Salió con todo en contra. Con el Madison Square Garden conmovido por la reunión de Paul Simon y Art Garfunkel -dos que son de la casa, de Queens, que les cantan a los barrios de la ciudad y cuya simpleza acústica tumba hasta al más duro- y con micrófonos que no funcionaban y una banda que comía ansiedad y estaba lista para tocar, pero que no podía hacerlo por las inesperadas complicaciones técnicas. Cualquiera se hubiera intimidado. Sobre todo sumado a la incapacidad de no poder ver qué es lo que está pasando a tu alrededor y tener que estar atento a lo que algún asistente te diga al oído. Pero Stevie Wonder, uno que es grande de verdad, uno al que habría que hacerle un salón de la fama para él solo, coge el único micrófono que funciona y acompañado del sonido de su teclado que sale de los retornos canta Blowin'n in the wind, de Bob Dylan. Como si nada. Como si el folk blanco fuera gospel negro. Como si la hubiera ensayado mil veces. Como si esta rendición sorprendente, emotiva hasta los huesos, fuera cualquier tema de ensayo. Cualquier prueba de precalentamiento.
Por accidente, por un imprevisto, la primera de las dos noches de celebración de los 25 años del Hall of Fame encontraba aquí una de las cumbres de la noche. De una velada que partió con Crosby Still & Nash, ese trío de folk sesentero, de estética muy gringa y ambiciones muy épicas, donde militó el canadiense Neil Young, por un tiempo, y que la noche del jueves compartió escenario con Bonnie Raitt, James Taylor y Jackson Browne para repasar canciones espléndidas como Rock and roll woman.
La noche era otoñal y cálida en la ciudad que nunca duerme. Veinte mil personas copaban el recinto ubicado entre la 33 y la Séptima Avenida y el ambiente era de fiesta y repaso. Antes de cada número se proyectaban imágenes del rock estadounidense, mayoritariamente (criterio que ha sido históricamente resistido por los detractores del Hall of Fame), yendo de la protesta beatnik hasta la sicodelia californiana y los grupos vocales de Motown y el soul de Stax.
Luego apareció el bueno de Paul Simon, con un set de canciones solistas -como esas de muy temprana inspiración africana, como You can call me al- y después recibió a su viejo socio para hermosas rendiciones de Cecilia, The boxer y Mrs. Robinson. Wonder, ya está dicho, fue una completa maravilla. Cantó Superstition con el guitarrista Jeff Beck y Higher ground junto a Sting, pero se robó la noche con lo mucho que tiene para mostrar en un show promedio: una versión política y funky de Living for the city, otra divertida e ingenua para For once in my life y una emocionada, sentida hasta las lágrimas rendición de The way you make me feel, de Michael Jackson, que tuvo que interrumpir a la mitad cuando su garganta se trabó de la emoción.

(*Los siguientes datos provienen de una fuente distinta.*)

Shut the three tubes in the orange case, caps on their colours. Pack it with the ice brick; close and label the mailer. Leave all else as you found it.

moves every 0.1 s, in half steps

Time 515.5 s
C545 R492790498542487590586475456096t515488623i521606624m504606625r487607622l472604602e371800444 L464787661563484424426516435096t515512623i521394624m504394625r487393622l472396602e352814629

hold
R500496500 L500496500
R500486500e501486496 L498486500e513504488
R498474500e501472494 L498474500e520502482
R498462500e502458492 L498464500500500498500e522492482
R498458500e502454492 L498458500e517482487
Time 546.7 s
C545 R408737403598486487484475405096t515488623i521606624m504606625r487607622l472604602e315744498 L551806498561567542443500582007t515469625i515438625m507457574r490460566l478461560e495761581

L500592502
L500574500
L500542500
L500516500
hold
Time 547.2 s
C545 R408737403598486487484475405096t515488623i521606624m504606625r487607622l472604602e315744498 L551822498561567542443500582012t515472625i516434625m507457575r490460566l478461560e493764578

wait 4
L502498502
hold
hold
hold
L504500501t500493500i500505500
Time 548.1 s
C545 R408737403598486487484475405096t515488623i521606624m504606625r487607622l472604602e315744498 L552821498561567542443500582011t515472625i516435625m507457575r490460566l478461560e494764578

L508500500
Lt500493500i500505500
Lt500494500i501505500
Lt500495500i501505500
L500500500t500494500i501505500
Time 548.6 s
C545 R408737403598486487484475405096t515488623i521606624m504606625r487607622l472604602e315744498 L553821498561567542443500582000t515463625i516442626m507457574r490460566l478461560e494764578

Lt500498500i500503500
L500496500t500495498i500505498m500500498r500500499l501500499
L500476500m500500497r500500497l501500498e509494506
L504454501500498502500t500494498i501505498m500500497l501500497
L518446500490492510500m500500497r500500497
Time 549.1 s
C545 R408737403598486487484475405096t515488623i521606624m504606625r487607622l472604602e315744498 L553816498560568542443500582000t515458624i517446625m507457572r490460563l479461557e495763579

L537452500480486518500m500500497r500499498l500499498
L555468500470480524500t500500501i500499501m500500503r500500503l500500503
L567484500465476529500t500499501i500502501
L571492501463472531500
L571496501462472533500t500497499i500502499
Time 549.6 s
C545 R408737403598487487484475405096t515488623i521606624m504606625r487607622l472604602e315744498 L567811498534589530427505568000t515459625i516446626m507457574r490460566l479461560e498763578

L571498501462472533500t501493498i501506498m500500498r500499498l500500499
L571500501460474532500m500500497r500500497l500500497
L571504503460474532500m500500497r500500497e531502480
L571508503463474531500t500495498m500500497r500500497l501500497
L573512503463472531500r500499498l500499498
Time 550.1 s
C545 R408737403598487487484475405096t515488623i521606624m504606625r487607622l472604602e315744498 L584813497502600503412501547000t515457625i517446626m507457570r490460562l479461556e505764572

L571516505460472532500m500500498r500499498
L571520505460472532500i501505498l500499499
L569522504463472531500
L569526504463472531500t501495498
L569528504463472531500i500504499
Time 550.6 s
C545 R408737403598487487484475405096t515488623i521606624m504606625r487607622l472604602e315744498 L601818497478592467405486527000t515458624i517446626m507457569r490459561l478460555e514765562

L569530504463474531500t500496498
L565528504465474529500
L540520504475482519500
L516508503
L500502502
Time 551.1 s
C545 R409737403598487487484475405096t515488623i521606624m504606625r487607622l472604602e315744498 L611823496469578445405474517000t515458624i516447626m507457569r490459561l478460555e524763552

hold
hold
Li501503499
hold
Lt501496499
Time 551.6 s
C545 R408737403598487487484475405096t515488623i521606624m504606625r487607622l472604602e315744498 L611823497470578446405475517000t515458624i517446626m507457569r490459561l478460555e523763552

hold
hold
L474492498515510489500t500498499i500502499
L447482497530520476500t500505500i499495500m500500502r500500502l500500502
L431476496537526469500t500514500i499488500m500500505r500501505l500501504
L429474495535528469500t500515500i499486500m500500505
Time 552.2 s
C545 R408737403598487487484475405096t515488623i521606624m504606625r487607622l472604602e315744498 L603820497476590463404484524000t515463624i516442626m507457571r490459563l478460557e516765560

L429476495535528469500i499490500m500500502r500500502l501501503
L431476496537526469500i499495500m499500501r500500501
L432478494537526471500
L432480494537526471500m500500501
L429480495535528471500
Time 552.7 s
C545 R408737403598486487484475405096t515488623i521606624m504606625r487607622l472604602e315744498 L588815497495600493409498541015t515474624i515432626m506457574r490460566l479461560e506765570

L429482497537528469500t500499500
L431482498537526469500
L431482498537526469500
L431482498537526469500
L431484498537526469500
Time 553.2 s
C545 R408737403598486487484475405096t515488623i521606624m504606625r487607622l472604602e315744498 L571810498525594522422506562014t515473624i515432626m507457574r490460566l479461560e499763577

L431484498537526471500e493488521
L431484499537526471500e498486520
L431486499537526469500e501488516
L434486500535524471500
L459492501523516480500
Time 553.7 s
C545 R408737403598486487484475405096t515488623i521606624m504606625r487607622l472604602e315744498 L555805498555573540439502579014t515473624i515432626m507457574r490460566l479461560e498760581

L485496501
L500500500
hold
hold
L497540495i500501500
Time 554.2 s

Lo último de la noche fue una cita con la jefatura. Una reunión de última hora con el hombre que la lleva, con el dueño de casa. Con Bruce Springsteen, uno que llaman por su nombre de pila (con un cántico muy típico que dice "Bruuuce") y que aparece junto a la E Street Band y esa actitud del tipo "ahora van a ver lo que es bueno". Es notable su manejo: cuando pide aplausos, nadie se niega, cuando quiere coros, cantan hasta los mudos. Y cuando trae a un amigo a la casa, como hizo con John Fogerty, su público entrega el mismo respeto que él reclama tácitamente. Con una levantada de cejas. Juntos cantaron Fortunate son, Proud Mary y Pretty woman, de Roy Orbison, casi al cierre de una jornada maratónica, inolvidable, necesaria para los que siguen escribiendo la historia del género más popular de la música popular.